Additionally SQL Server, as well as other applications, write messages to the event log. Some of these messages are informational, while others have warning messages and error information. These application type errors may not cause a problem with applications and therefore go unnoticed. By reviewing the event log daily for these warning and errors type messages you have a better chance at resolving issues that might eventually turn into an outage of your server, or SQL Server instance.
You should consider looking at the event logs daily. Make sure you review all the different event logs, like system, application, etc. Checking these logs daily provides you with confidence that your servers are functioning normal and no abnormal or rogue applications are running on your machine.

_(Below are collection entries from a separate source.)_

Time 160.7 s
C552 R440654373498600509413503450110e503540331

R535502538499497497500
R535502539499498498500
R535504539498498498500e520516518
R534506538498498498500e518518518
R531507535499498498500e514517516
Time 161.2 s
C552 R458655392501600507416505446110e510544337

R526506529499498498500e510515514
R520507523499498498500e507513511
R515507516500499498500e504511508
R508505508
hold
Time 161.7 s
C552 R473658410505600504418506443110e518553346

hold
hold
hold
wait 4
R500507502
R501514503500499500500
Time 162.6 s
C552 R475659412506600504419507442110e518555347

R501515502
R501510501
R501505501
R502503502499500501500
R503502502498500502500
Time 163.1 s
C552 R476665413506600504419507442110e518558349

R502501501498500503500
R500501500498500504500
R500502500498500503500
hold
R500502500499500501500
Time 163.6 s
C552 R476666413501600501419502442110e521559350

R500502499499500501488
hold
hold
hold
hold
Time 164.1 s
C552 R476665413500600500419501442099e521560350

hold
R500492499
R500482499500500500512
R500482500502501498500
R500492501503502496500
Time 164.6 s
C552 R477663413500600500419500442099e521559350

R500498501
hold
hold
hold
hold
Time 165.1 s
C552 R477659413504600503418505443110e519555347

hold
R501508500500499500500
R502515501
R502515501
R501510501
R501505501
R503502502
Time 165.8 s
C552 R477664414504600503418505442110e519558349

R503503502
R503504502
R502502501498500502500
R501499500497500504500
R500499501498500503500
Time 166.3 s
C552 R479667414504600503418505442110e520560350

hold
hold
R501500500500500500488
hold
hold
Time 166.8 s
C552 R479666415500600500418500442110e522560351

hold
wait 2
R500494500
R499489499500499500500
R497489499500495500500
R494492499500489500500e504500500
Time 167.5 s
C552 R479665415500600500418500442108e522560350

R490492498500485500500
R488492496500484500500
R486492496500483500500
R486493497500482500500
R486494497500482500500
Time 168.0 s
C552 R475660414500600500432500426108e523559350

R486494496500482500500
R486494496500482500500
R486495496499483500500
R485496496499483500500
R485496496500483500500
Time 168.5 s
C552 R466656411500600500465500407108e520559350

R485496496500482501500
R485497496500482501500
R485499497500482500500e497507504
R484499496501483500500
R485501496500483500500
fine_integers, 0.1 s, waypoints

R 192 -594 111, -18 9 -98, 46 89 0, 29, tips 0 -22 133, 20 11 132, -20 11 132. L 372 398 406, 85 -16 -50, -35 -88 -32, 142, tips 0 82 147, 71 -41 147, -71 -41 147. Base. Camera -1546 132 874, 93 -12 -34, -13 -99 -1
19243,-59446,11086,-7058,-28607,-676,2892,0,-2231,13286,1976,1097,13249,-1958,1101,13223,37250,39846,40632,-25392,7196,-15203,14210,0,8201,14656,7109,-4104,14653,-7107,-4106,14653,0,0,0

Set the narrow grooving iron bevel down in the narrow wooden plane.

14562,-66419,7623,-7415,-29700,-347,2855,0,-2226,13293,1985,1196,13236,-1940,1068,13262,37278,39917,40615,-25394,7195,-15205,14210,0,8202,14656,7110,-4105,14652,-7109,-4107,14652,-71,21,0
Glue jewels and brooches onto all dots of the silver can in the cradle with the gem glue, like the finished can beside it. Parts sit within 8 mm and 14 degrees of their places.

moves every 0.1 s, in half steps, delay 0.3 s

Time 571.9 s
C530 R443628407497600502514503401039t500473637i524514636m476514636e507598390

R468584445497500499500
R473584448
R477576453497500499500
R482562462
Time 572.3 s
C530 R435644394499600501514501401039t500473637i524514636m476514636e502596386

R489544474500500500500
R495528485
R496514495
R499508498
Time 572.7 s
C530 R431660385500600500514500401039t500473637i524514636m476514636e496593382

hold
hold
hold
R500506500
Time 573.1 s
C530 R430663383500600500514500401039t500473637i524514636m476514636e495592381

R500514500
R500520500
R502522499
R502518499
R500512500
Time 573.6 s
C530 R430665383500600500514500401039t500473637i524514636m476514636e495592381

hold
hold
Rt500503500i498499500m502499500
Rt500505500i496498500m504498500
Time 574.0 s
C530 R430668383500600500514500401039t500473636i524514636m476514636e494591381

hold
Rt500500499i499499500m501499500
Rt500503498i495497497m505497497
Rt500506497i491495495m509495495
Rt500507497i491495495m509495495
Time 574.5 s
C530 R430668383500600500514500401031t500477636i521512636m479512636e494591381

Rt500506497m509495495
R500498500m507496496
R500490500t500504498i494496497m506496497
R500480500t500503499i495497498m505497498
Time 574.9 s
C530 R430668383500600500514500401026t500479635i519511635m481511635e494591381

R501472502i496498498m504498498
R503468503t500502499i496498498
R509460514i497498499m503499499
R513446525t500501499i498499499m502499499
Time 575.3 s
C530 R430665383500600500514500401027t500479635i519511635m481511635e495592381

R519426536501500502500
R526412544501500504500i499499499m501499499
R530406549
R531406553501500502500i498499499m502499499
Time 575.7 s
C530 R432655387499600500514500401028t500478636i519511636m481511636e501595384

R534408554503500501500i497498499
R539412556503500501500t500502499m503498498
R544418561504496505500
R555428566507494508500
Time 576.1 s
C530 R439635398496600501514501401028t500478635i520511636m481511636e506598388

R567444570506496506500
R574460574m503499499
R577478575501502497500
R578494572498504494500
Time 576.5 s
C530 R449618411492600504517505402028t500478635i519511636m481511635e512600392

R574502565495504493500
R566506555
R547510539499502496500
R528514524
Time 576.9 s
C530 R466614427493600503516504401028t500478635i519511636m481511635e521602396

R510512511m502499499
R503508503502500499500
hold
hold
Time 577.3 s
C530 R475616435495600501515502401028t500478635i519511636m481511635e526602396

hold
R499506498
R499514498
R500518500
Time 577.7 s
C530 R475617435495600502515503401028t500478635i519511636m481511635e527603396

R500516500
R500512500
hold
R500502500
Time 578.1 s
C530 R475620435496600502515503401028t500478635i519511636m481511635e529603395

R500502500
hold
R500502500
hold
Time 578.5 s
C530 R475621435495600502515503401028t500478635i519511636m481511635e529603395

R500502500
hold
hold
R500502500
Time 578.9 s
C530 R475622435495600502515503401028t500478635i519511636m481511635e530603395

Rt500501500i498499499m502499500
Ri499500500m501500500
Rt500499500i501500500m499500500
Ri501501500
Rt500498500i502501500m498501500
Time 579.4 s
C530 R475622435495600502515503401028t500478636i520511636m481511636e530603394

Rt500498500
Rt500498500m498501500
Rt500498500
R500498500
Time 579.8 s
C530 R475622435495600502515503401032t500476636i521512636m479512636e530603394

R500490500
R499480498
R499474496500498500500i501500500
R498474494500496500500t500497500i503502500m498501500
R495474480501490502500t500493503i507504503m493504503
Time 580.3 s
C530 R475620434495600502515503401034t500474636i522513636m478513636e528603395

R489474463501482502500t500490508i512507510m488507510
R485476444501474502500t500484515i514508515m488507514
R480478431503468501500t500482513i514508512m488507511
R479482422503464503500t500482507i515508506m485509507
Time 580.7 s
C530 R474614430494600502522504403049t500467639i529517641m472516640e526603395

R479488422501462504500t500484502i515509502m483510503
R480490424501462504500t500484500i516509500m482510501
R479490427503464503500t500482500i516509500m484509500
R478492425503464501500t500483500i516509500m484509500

Check the SQL Server ERRORLOG file
SQL Server maintains an ERRORLOG file. The ERRORLOG file contains both informational, warning and errors messages that happen. Some of the events written to the ERROR log might indicate some problems with your SQL Server instance, like corruption in a database, or slow response to an I/O requests. You should be reviewing the current ERRORLOG file for any messages that are out of the ordinary. By doing this you might have time to resolve a problem before it escalates into a critical problem, or outage of your SQL Server instance. You should get into the habit of looking at the ERRORLOG daily.
The ERRORLOG file can easily be read by using the undocumented extended stored procedure named xp_readerrorlog. Browse the web to find out more information about how to use this undocumented stored procedures to read your error logs. You can also use SQL Server Management Studio, or your favorite text editor to review the ERRORLOG.
Disk Space Availability
As your databases grow over time they will eat up more and more of your available disk space. Unless you have turned off the auto grow options on all of your databases, your databases will grow automatically whenever they need more disk space. These auto growth events could take up much or all of your free disk space quickly if some large rogue data import process was run.
It is important to make sure you always have enough space for your databases to grow. In order to ensure that your drives have appropriate free space and auto growth events have not taken lots of your free disk space you need to monitor available drive space. You can use the undocumented xp_fixeddrrives extended stored procedure to show the amount of free space on each drive. By building a process around xp_fixeddrives output, you can easily be alerted when your drive free space falls below a defined threshold.
Be Proactive, Monitor Daily
DBAs should be proactive and monitor each SQL Server environment daily. By monitoring daily you can quickly identifying problems or potential problems and solve them before they escalate into bigger problems. The listings I provided here and the scripts are by no means complete. You should consider what you think is important to monitor daily for your environment. Once you have developed your list, I encourage you to determine ways to automate your morning monitor tasks to help streamline your monitoring process.